Doch auch sein zweites Leben wurde dem engagierten Mann irgendwann zu langweilig, das Leben in Deutschland wieder zu eng. Im Jahr 2000, seine Zwillingstöchter waren gerade in Hamburg geboren, entschlossen sich Ohm und seine Frau, nach Südafrika auszuwandern. Leben Nummer drei begann. Ohm gründete in Kapstadt eine Touristikfirma, bot Eco-Safaris an. Nebenbei organisierte er den Auf- und Ausbau von sozialen Entwicklungs- und Naturschutzprojekten für internationale Firmen. Wenn Ohm von diesen Jahren erzählt, leuchten seine Augen. Immer schneller spricht er, so viel gibt es über Land, Leute und das Leben dort zu erzählen. „Wir hatten eine wunderbare Zeit. Unsere Kinder so unbeschwerte tolle Jahre.“ Doch seine eigene Geschichte und das Leben in Südafrika haben Ohm nachdenklich gestimmt.

So nachdenklich, dass er 2010 zusammen mit einem Unternehmen das soziale Projekt Dibanisa ins Leben rief. Hier werden sozial benachteiligte Kinder mithilfe eines Sport- und Bildungsprogramms unterstützt. Jahr für Jahr wirbt Ohm seitdem das Geld für das Projekt in Südafrika ein, unter anderem mithilfe des Stand-up-Paddling-Events Stand up for Nature.

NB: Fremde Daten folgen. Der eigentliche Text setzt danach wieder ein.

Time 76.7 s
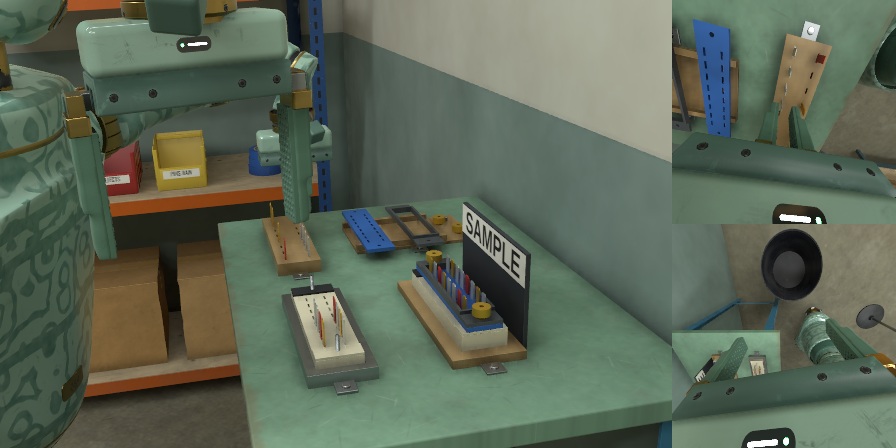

Doch nach zehn Jahren auf dem anderen Kontinent war es Zeit für Ohm, Leben Nummer vier zu beginnen. „Wir haben gemerkt, dass es wichtig war für unsere Kinder, Deutschland kennenzulernen“, so Ohm. Und damit war es Zeit für den nächsten beruflichen Neuanfang ihres Vaters. Der half zuerst bei der Neuaufstellung der Ratsherrn Brauerei und bei der Entwicklung der Schanzenhöfe in Hamburg. Ohm eröffnete dann 2013 in direkter Nachbarschaft zusammen mit seinem Geschäftspartner Patrick Rüther das Braugasthaus Altes Mädchen. Tief hat er sich in die Materie Bier eingearbeitet. Ohm ist ausgebildeter Biersommelier und kennt sich in Hamburgs Braugeschichte aus wie kein anderer. „Ich hätte vorher nie für möglich gehalten, welche Bedeutung das Getränk für die Hansestadt hat“, sagt er. „Hamburg hat die spannendste Biergeschichte Europas.“

Und so gelingt ihm spielerisch der Wechsel zwischen den Welten, die auf den ersten Blick nicht miteinander vereinbar erscheinen. Profisport mit Zigarettenfabrik. Alternativreisen in Südafrika mit Hamburgs Biergeschichte. Und wenn man Ohm genau zuhört, wird Leben Nummer fünf sicherlich nicht allzu lange auf sich warten lassen.